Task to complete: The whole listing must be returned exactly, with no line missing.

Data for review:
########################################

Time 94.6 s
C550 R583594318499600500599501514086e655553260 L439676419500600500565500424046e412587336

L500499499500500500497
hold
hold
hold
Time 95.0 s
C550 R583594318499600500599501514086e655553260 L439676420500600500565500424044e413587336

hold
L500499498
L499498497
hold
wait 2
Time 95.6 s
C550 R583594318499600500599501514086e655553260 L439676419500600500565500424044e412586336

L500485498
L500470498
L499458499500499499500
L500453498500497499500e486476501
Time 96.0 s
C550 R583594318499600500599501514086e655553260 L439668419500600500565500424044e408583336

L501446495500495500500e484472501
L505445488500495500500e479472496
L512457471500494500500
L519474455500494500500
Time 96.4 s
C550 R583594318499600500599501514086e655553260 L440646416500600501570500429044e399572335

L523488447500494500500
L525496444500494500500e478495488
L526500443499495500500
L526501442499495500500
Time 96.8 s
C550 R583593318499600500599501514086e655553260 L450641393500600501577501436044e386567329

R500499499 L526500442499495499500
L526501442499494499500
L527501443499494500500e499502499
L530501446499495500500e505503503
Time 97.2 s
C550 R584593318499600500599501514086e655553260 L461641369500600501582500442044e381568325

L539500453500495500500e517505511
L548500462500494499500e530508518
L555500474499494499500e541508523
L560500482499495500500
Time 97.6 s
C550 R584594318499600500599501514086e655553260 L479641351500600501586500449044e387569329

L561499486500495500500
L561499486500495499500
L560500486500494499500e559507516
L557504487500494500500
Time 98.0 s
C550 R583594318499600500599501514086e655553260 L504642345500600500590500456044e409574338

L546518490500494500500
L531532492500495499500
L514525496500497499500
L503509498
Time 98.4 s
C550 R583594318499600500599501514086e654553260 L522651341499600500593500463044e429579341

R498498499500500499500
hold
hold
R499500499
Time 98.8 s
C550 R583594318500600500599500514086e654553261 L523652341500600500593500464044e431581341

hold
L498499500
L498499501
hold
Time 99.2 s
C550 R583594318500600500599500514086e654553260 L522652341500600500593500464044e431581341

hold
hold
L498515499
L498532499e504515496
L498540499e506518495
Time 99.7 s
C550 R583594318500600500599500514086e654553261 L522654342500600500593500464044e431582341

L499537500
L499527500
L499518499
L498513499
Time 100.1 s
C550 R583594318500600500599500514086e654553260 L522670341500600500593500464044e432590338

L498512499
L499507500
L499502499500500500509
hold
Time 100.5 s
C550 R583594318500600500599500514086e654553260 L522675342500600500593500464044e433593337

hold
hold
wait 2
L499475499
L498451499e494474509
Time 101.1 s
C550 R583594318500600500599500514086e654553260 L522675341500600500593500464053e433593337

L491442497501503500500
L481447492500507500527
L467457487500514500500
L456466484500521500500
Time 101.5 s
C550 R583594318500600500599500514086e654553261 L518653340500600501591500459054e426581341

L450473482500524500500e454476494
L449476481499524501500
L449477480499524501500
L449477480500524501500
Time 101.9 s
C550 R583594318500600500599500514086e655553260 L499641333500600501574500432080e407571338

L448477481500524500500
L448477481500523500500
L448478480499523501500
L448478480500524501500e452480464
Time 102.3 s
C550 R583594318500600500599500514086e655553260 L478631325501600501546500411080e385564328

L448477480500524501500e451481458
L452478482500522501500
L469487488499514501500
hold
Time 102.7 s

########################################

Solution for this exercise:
Time 94.6 s
C550 R583594318499600500599501514086e655553260 L439676419500600500565500424046e412587336

L500499499500500500497
hold
hold
hold
Time 95.0 s
C550 R583594318499600500599501514086e655553260 L439676420500600500565500424044e413587336

hold
L500499498
L499498497
hold
wait 2
Time 95.6 s
C550 R583594318499600500599501514086e655553260 L439676419500600500565500424044e412586336

L500485498
L500470498
L499458499500499499500
L500453498500497499500e486476501
Time 96.0 s
C550 R583594318499600500599501514086e655553260 L439668419500600500565500424044e408583336

L501446495500495500500e484472501
L505445488500495500500e479472496
L512457471500494500500
L519474455500494500500
Time 96.4 s
C550 R583594318499600500599501514086e655553260 L440646416500600501570500429044e399572335

L523488447500494500500
L525496444500494500500e478495488
L526500443499495500500
L526501442499495500500
Time 96.8 s
C550 R583593318499600500599501514086e655553260 L450641393500600501577501436044e386567329

R500499499 L526500442499495499500
L526501442499494499500
L527501443499494500500e499502499
L530501446499495500500e505503503
Time 97.2 s
C550 R584593318499600500599501514086e655553260 L461641369500600501582500442044e381568325

L539500453500495500500e517505511
L548500462500494499500e530508518
L555500474499494499500e541508523
L560500482499495500500
Time 97.6 s
C550 R584594318499600500599501514086e655553260 L479641351500600501586500449044e387569329

L561499486500495500500
L561499486500495499500
L560500486500494499500e559507516
L557504487500494500500
Time 98.0 s
C550 R583594318499600500599501514086e655553260 L504642345500600500590500456044e409574338

L546518490500494500500
L531532492500495499500
L514525496500497499500
L503509498
Time 98.4 s
C550 R583594318499600500599501514086e654553260 L522651341499600500593500463044e429579341

R498498499500500499500
hold
hold
R499500499
Time 98.8 s
C550 R583594318500600500599500514086e654553261 L523652341500600500593500464044e431581341

hold
L498499500
L498499501
hold
Time 99.2 s
C550 R583594318500600500599500514086e654553260 L522652341500600500593500464044e431581341

hold
hold
L498515499
L498532499e504515496
L498540499e506518495
Time 99.7 s
C550 R583594318500600500599500514086e654553261 L522654342500600500593500464044e431582341

L499537500
L499527500
L499518499
L498513499
Time 100.1 s
C550 R583594318500600500599500514086e654553260 L522670341500600500593500464044e432590338

L498512499
L499507500
L499502499500500500509
hold
Time 100.5 s
C550 R583594318500600500599500514086e654553260 L522675342500600500593500464044e433593337

hold
hold
wait 2
L499475499
L498451499e494474509
Time 101.1 s
C550 R583594318500600500599500514086e654553260 L522675341500600500593500464053e433593337

L491442497501503500500
L481447492500507500527
L467457487500514500500
L456466484500521500500
Time 101.5 s
C550 R583594318500600500599500514086e654553261 L518653340500600501591500459054e426581341

L450473482500524500500e454476494
L449476481499524501500
L449477480499524501500
L449477480500524501500
Time 101.9 s
C550 R583594318500600500599500514086e655553260 L499641333500600501574500432080e407571338

L448477481500524500500
L448477481500523500500
L448478480499523501500
L448478480500524501500e452480464
Time 102.3 s
C550 R583594318500600500599500514086e655553260 L478631325501600501546500411080e385564328

L448477480500524501500e451481458
L452478482500522501500
L469487488499514501500
hold
Time 102.7 s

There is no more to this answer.